Mining PDFs with Regex in C#: Practical Patterns, Tips, and Ideas

Mining PDFs with Regex in C# can be a powerful technique for extracting information from documents. This article explores practical patterns, tips, and ideas for effectively using regular expressions in C# to mine data from PDF files.

Mining PDFs with Regex in C#: Practical Patterns, Tips, and Ideas

Regex is a powerful tool for finding things in PDFs. TX Text Control displays the text content of a PDF as lines with coordinates, enabling expressive searches and precise location of each result on the page. This makes it possible to perform audits, check clauses, scan for compliance, and build your own "find in document" features.

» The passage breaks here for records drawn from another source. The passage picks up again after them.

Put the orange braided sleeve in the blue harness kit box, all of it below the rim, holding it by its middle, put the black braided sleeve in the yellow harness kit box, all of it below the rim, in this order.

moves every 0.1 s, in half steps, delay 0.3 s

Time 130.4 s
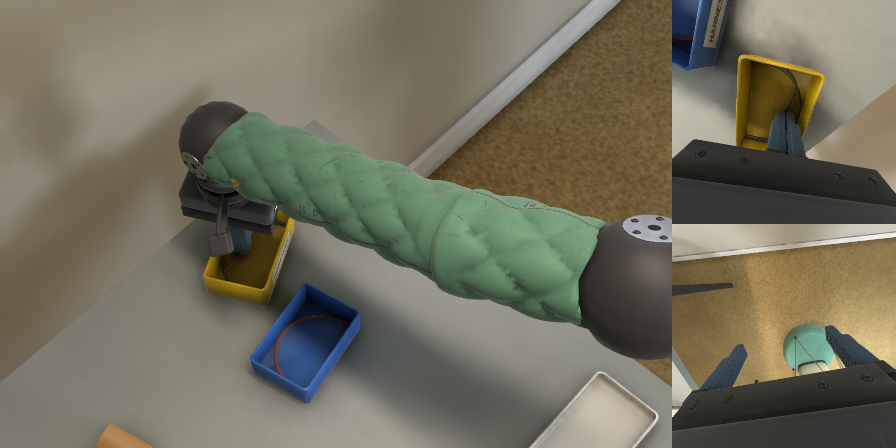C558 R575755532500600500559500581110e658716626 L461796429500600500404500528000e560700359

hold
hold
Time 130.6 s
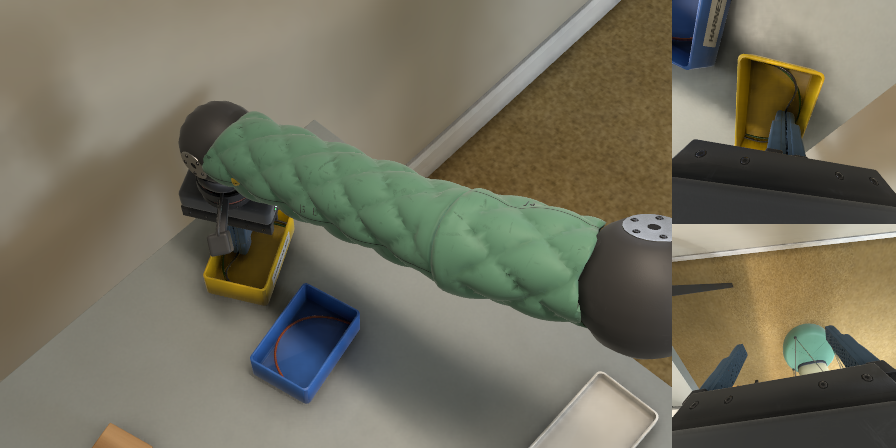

The Core Idea: Find Text and Get Positions

The Lines class provides the ability to locate ContentLine objects within a PDF document. This class represents a line of text in the PDF, including its position on the page. The lines are stored in a collection that can be iterated over to find specific text.

using System;
using System.Collections.Generic;
using System.Text.RegularExpressions;
using TXTextControl.DocumentServer.PDF.Contents;

class Program
{
    static void Main()
    {
        string matchWord = "shall";
        string pattern = $@"\b{Regex.Escape(matchWord)}\b";

        // Parse all text lines from the PDF
        Lines pdfLines = new Lines("NDA_Agreement.pdf");

        // Run a case insensitive regex search
        List<ContentLine> contentLines =
            pdfLines.Find(pattern, RegexOptions.IgnoreCase);

        foreach (ContentLine line in contentLines)
        {
            Console.WriteLine(
                "Found \"{0}\" on page {1} (X: {2}, Y: {3}): {4}",
                matchWord, line.Page, line.X, line.Y, line.Text);
        }
    }
}

The code above lists all text lines containing the word "shall." The following is one possible result of the above code:

Found "shall" on page 1 (X: 1560, Y: 11600): This Agreement shall not apply to information that was known to the Receiving Party before disclosure,
Found "shall" on page 1 (X: 1560, Y: 13392): Upon request or termination, the Receiving Party shall promptly return or destroy all materials
Found "shall" on page 2 (X: 1560, Y: 2304): This Agreement shall remain in effect for [two] years from the Effective Date. The obligation to protect
Found "shall" on page 2 (X: 1560, Y: 2544): Confidential Information shall survive termination for an additional [two] years.
Found "shall" on page 2 (X: 1560, Y: 8512): This Agreement shall be governed by the laws of the State of [Your State/Country]. Disputes shall be
Found "shall" on page 3 (X: 1560, Y: 5408): This Agreement may be executed in counterparts, including electronic versions, each of which shall be

What you get back from Find are ContentLine results with:

  • Text: Text content
  • Page: Page number
  • X,Y: Coordinates of the text on the page

This is sufficient for building lists, linking to viewer locations, and post-processing the match.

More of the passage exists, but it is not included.